Worum es beim Fluglärmstreit geht (NZZ)

Publiziert von VFSNinfo am
Gastkommentar

Flughafen und Medien geben alles, um die Bewohner verschiedener Regionen gegeneinander aufzuhetzen.

Matthias Dutli

Bei den Debatten um den Zürcher Flughafen wird die wichtigste Tatsache ausser acht gelassen. In erster Linie geht es weder um Lärm noch um Sicherheit, nicht um Arbeitsplätze oder Gerechtigkeit. Es geht darum, dass unsere Gesetze missachtet werden, und zwar vom Bund.

Deshalb zur Erinnerung: Der Flughafen wurde in den fünfziger Jahren in Betrieb genommen. Ausgehend von den Flugrouten sind Siedlungen gewachsen – am meisten dort, wo es keine Schneise gab. Entgegen behördenverbindlichen Richtplänen, Umweltschutz- und Raumplanungsgesetzen wurden 2003 die Südanflüge quasi per Notrecht eingeführt – bis es eine andere Lösung gebe, hiess es damals von offizieller Seite. Seither hat das Bundesamt für Zivilluftfahrt (Bazl) keine Lösungen präsentiert und insbesondere dem gekröpften Nordanflug nicht zum Durchbruch verholfen. Die Südroute soll nun aber auch für Starts geöffnet werden.

Sämtliche Argumente für eine Erweiterung des Flughafens wie Sicherheit, Abnahme von Verspätungen, mit falschen Prognosen begründeter Kapazitätsmangel usw. wurden widerlegt. Die sachlichen Argumente wurden beim Bazl aber nicht aufgenommen. Sollte der Zürcher Fluglärmindex, wie der Flughafen jetzt fordert, abgeschafft werden, wäre das nur eine weitere Runde im seit 2003 dauernden Spiel «Die Regierung hintergeht ihre Bevölkerung». Sie missachtet Volksentscheide (fünfte Etappe im Ausbau des Flughafens, die Ablehnung der Lärmverteilungsinitiative). Sie wartet mit der juristischen Arbeit, bis Missstände normal geworden sind.

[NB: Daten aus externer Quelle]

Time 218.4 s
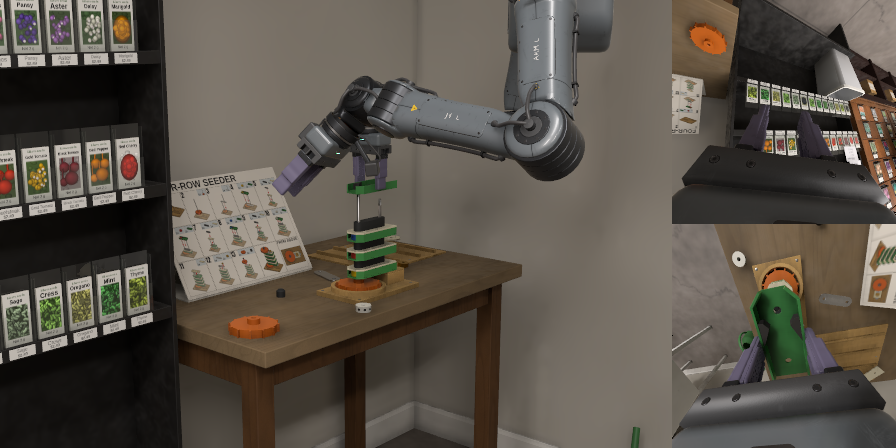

So wurde die Beschwerde gegen die Südroute von 2003 erst 2008 bearbeitet. Östlich des Flughafens werden Enteignungsverfahren seit Jahren gar nicht mehr behandelt – die zuständige Schätzungskommission sei unterdotiert (NZZ 28. 12. 17). Sie nimmt der Bevölkerung jede rechtliche Möglichkeit, sich zu wehren, so kann nur Anspruch auf Entschädigung bekommen, wer seine Immobilie vor 1961 gekauft hat und heute gegen neunzig Jahre alt sein dürfte. Mieter können nicht klagen und sind machtlos, wenn sich der Vermieter nicht für sie einsetzt und zum Beispiel keine Fensterschliessmotoren beantragt.

Derweil geben Flughafen und Medien alles, um die Bewohner verschiedener Regionen gegeneinander aufzuhetzen. Was immer weniger gelingt, denn die sogenannten Fluglärmgegner haben längst gemerkt, dass sie zusammenarbeiten müssen, um sich zu wehren: beispielsweise gegen das vorgeschlagene Lärmgebührenmodell, das ausgerechnet die lautesten Flugzeuge in der Nacht von Lärmbussen befreien will. Oder gegen die Forderungen des Flughafens nach mehr Routen, Schnellabrollwegen, Pistenausbauten usw. für einen möglicherweise nie kommenden Kapazitätsengpass – die Flugbewegungen stagnieren dank besser ausgelasteten Maschinen seit Jahren!

Wo auch immer wir wohnen, uns beschäftigen dieselben Fragen: Warum fördert der Bund den Flughafen so stark? Weshalb ist Fliegen im Vergleich zu Bahnfahren viel zu billig? Weshalb bezahlt der Flughafen keine Abgaben für seine CO2-Emmissionen, obschon es das erklärte Ziel des Bundesrats ist, den CO2-Ausstoss zu senken? Weshalb wird der Flughafen, der gerade einmal vier Prozent zur Wertschöpfung des Kantons Zürich beiträgt, gebetsmühlenartig als Wirtschaftsmotor bezeichnet? Warum setzt der Bund die Wünsche Deutschlands so konsequent um, statt mittels starken Auftretens in Berlin die Interessen des eigenen Landes einzufordern?

Hoffen wir, dass der Zürcher Regierungsrat seine Verantwortung wahrnimmt und dabei die Interessen der eigenen Bevölkerung höher einstuft als die wirtschaftlichen eines deutschen Luftfahrtkonzerns, indem er von seinem Vetorecht im Verwaltungsrat der Flughafen Zürich AG Gebrauch macht.

Matthias Dutli ist Präsident des Vereins Flugschneise Süd – Nein.